LitCharts assigns a color and icon to each theme in The Dharma Bums, which you can use to track the themes throughout the work.
Enlightenment and Nature
Counterculture and Freedom
Friendship
Literature and Authenticity
Inclusion, Exclusion, and Community
Summary
Analysis
With $8 left in his pocket, Ray hitchhikes from El Paso to Las Cruces, New Mexico. He naps under a beautiful tree, helps a man move to make $4, and has a big dinner. He then spends the $4 hitching a ride to Los Angeles. The driver is a white man from Texas, and the other passengers are a Mexican couple and their baby. Ray tells everyone about Buddhism, and the white guy tells made-up stories about fighting. In LA, Ray dodges a policeman at the railyards and catches the local train to Santa Barbara, where he visits the beach and then catches the Midnight Ghost train. He falls asleep on a flatbed car, which is extremely dangerous, but he makes it safely to San Francisco with his last dollar.

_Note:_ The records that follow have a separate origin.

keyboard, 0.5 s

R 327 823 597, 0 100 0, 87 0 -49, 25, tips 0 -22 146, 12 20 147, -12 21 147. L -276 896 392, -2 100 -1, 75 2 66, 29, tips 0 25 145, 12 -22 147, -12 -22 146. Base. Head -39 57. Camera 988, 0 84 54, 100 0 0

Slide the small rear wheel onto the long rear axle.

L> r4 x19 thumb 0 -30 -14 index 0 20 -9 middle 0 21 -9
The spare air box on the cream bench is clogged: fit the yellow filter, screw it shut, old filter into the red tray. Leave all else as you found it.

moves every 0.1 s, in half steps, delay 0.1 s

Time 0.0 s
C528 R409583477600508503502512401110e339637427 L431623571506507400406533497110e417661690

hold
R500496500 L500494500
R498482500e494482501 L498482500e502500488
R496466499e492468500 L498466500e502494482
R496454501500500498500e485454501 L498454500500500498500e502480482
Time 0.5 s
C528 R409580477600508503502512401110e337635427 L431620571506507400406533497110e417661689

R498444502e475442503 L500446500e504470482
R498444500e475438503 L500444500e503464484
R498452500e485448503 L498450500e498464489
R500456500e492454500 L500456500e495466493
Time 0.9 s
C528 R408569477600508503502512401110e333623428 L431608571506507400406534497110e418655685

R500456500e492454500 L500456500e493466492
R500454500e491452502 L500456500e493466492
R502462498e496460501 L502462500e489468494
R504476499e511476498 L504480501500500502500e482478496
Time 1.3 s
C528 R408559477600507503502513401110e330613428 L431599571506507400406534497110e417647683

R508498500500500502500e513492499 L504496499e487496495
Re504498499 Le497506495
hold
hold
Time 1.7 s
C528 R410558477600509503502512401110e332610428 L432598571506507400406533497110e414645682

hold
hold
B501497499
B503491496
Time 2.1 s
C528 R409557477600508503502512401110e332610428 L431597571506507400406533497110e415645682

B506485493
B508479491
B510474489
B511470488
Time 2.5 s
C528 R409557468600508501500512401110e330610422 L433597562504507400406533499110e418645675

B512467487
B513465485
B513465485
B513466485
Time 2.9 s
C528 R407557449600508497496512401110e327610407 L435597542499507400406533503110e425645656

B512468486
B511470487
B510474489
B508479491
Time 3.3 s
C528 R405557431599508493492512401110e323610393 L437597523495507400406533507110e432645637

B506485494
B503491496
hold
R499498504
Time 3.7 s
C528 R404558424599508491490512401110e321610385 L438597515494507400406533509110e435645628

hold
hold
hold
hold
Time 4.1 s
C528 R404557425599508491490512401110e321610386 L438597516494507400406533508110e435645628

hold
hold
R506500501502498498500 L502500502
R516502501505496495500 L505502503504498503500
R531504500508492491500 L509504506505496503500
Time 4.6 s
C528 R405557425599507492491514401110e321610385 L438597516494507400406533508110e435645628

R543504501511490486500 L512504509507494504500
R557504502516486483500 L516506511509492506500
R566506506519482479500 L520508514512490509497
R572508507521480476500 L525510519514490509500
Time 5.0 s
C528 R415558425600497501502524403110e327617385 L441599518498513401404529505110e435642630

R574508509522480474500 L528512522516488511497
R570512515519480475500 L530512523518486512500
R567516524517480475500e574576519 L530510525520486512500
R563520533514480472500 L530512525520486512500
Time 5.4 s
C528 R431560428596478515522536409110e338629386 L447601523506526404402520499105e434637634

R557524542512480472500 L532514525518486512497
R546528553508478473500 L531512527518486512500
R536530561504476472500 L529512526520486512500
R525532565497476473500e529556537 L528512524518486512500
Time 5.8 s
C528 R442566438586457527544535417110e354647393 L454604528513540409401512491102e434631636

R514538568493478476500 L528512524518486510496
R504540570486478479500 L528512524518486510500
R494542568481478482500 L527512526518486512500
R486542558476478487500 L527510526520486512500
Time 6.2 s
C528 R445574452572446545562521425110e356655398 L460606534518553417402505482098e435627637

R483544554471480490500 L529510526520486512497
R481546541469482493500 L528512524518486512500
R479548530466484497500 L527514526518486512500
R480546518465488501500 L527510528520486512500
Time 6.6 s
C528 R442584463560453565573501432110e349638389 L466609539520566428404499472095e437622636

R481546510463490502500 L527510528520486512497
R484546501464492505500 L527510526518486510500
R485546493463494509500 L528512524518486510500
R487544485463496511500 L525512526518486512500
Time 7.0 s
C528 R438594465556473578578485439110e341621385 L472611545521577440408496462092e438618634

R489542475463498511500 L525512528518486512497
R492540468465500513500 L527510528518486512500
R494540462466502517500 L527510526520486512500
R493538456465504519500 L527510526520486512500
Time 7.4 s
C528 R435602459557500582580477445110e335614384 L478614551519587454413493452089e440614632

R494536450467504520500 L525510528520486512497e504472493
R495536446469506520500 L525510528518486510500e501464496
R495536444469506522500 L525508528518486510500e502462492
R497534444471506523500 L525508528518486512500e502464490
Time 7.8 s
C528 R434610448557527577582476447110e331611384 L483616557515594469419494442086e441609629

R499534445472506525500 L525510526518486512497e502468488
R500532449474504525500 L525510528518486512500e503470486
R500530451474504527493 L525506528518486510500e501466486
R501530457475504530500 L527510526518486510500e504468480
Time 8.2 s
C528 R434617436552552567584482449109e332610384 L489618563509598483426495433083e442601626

Ray’s adventures continue, and he does his best to combine the instability and excitement of adventurous travel with the stability, wisdom, and peacefulness of his Buddhism. In teaching others about it, he plays his part in spreading wisdom and peace. Meanwhile, the other man is seemingly lying about being a tough fighter, which suggests that he’s desperately trying to prove his masculinity and justify his sense of pride. In other words, he’s totally caught up in mainstream cultural values that Ray rejects, like power, dominance, and self-promotion. But the man also makes it clear why these values are absurd and don’t lead to true happiness: he's so insecure and stubborn about them that he ends up telling obvious lies looking like a fool. Most importantly, his dishonesty, which represents the inauthenticity of mainstream culture, contrasts with Ray’s authentic humility and wisdom.